Her first novel, ‘Half-Truths and White Lies’, won a national award established with the aim of finding the next Joanne Harris. Further recognition followed in 2016 with ‘An Unknown Woman’ being named Self-Published Book of the Year by Writing Magazine/the David St John Thomas Charitable Trust, as well as being shortlisted in the IAN Awards, and in 2019 with ‘Smash all the Windows’ winning the inaugural Selfies Book Award. Her novel, ‘At the Stroke of Nine O’Clock’ was featured by The Lady Magazine as one of their favourite books set in the 1950s, selected as a Historical Novel Society Editor’s Choice, and shortlisted for the Selfies Book Awards 2021.
Interested in how people behave under pressure, Jane introduces her characters when they are in highly volatile situations and then, in her words, she throws them to the lions. The the mess he explores are diverse, ranging from pioneering female photographers, to relatives seeking justice for the victims of a fictional disaster.

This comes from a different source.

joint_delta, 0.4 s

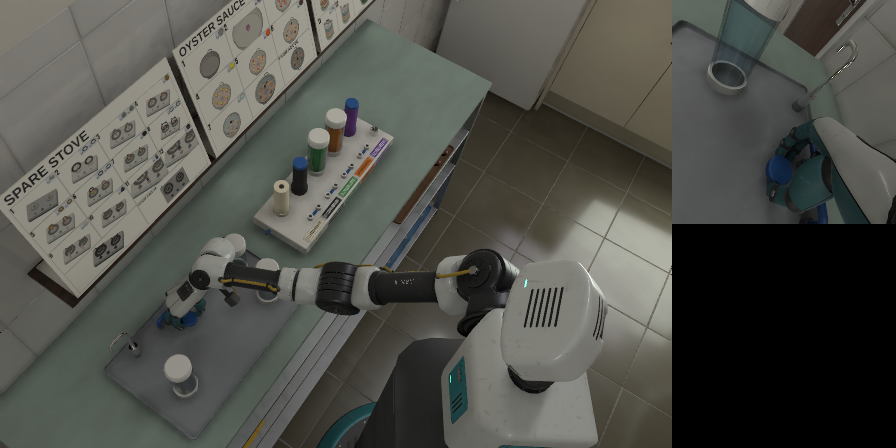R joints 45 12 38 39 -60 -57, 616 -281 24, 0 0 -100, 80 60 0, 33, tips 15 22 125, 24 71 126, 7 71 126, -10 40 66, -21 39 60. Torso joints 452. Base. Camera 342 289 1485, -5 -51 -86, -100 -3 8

Jane Davis lives in Carshalton, Surrey, in what was originally the ticket office for a Victorian pleasure gardens, known locally as ‘the gingerbread house’. Her house frequently features in her fiction. In fact, she burnt it to the ground in the opening chapter of ‘An Unknown Woman’. In her latest release, Small Eden, she asks the question why one man would choose to open a pleasure gardens at a time when so many others were facing bankruptcy? When she isn’t writing, you may spot Jane disappearing up the side of a mountain with a camera in hand.